A tangentially related anecdote - I heard from a guy from MS that if you turn on Azure's AKS monitoring without any filtering of events applied the cost of the monitoring will be significantly more than running AKS itself.

yodon · on Oct 2, 2022

I had Azure AKS monitoring turned on for a minuscule, essentially unused hobby project. After about four months the monitoring costs suddenly exploded from about $4/mo to about $4k/mo.

No idea what happened and MSFT support couldn't tell me what was happening because at more than $100/day burn rate on a hobby project I started deleting everything connected with the effort as fast as possible.

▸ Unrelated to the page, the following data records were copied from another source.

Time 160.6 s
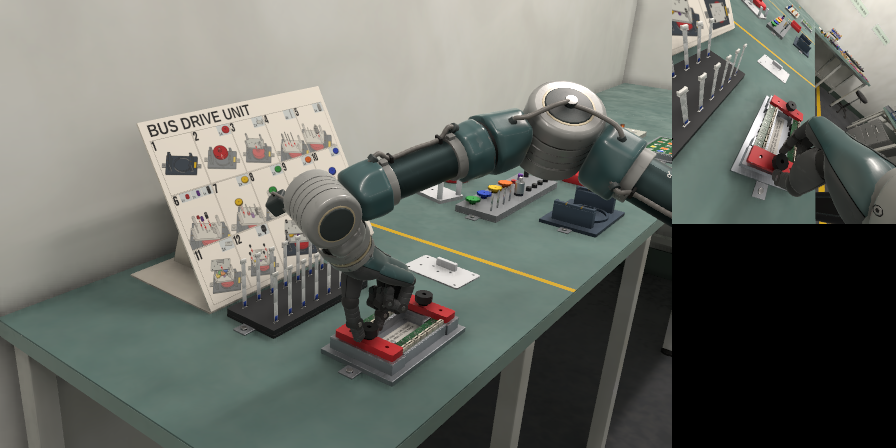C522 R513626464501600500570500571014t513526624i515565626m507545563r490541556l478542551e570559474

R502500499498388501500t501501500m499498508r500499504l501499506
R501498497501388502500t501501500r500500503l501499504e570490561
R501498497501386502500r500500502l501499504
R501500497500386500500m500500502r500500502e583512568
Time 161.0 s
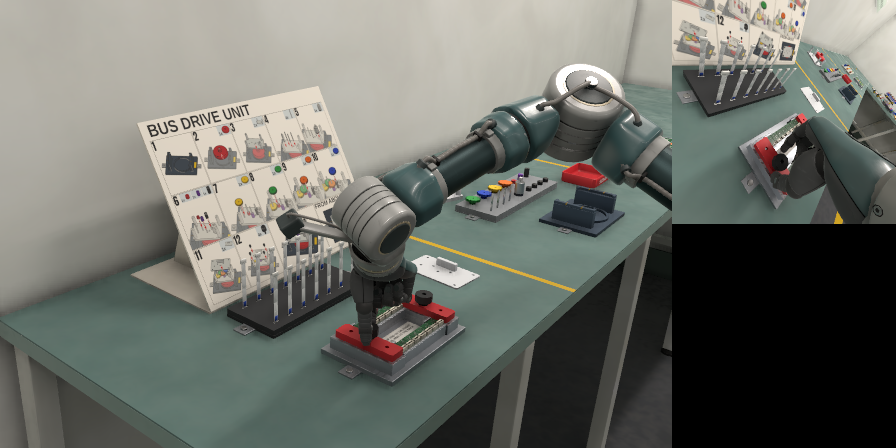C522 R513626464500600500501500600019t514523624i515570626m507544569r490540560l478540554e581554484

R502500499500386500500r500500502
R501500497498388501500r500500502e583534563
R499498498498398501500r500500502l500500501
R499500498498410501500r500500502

All I know is my AKS wasn't exploding. Services were still responsive and acting normally in their minuscule cluster, this was just a logging cost explosion.

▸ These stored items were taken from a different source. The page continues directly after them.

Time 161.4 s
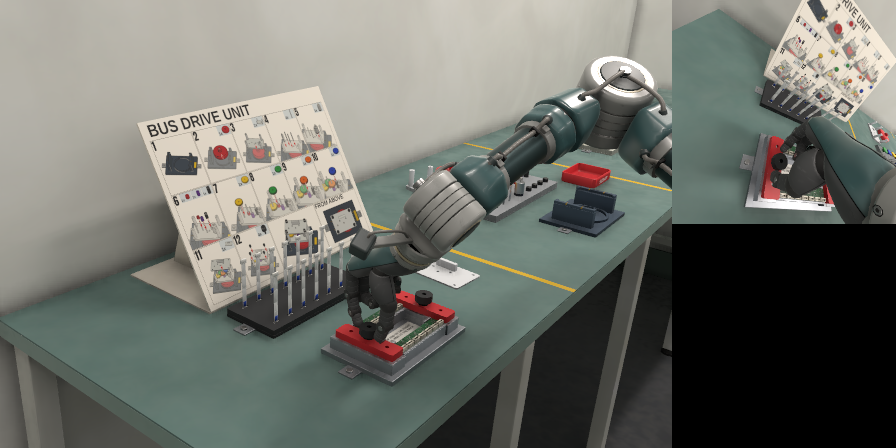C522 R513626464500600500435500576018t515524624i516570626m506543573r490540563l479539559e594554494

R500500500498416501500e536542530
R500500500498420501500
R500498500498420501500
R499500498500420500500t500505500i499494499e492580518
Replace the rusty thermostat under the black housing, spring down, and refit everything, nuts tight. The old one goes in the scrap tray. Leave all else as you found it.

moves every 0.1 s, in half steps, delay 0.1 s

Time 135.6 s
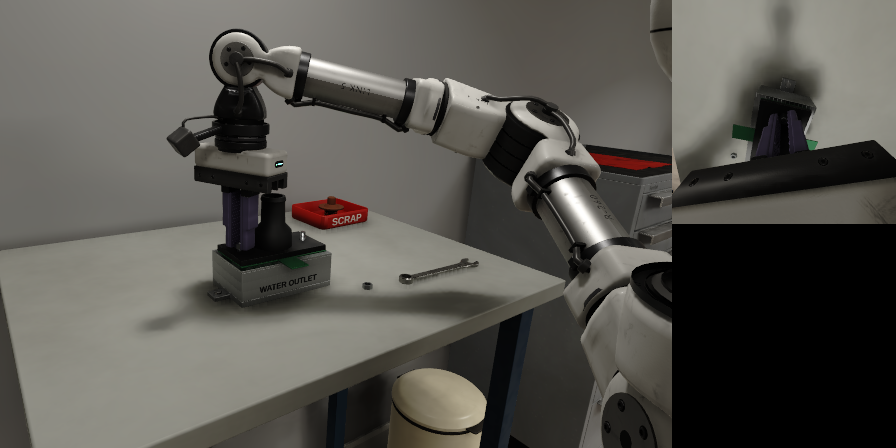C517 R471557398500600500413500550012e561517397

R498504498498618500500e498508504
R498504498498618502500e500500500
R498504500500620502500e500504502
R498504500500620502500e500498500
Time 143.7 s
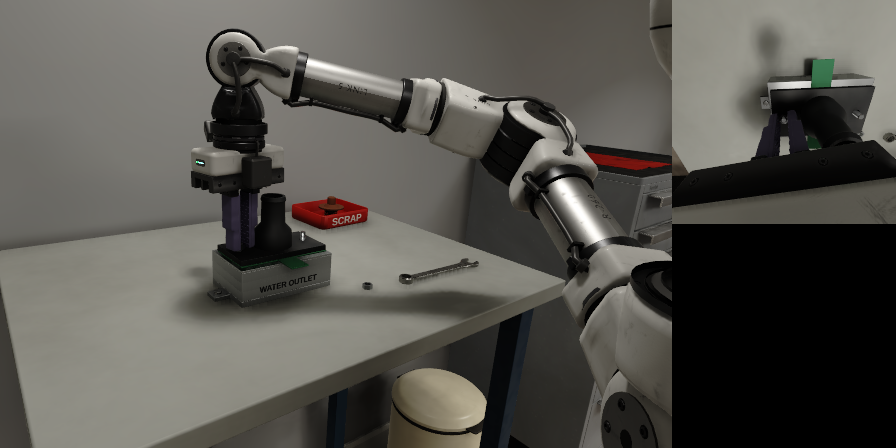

Also billing alerts are your friend.

malkia · on Oct 2, 2022

That might be okay, say you enable all for 10 - 20 seconds, such that all traces are sampled, logs logged, etc, and then it ramps down.

sandermvanvliet · on Oct 2, 2022

Yeah got burned by that once. Fortunately I had billing alerts in place so we found it quick…

pranay01 · on Oct 2, 2022

This is the default monitoring which comes with AKS setup right?

josephcooney · on Oct 3, 2022

I'm not sure....I don't think it was turned on by default for AKS. I can do some digging if you want.

danielodievich · on Oct 2, 2022

Absolutely. Two of my customers over last two years (a hypergrowth startup and a crypto marketplace) both had 20+MM/year DataDog bills, comparable in magnitude to both their AWS spend (both were built on AWS) and Snowflake spend (which was my area of focus). DataDog's wonderful yet it is pricey and that's why they have that beautiful target on them from all kinds of vendors.

pranay01 · on Oct 2, 2022

Very interesting! I never thought DataDog would be close to AWS spend

Were these also on AWS Lambda or something else (EKS?)

danielodievich · on Oct 2, 2022

Both had everything you can possibly get from AWS and then more. I didn't interact with Datadog much except for once loading 4PB of archived DD data into Snowflake to search through it to satisfy govt records request. That was an illuminating project, Datadog can't handle that, but Snowflake sure could.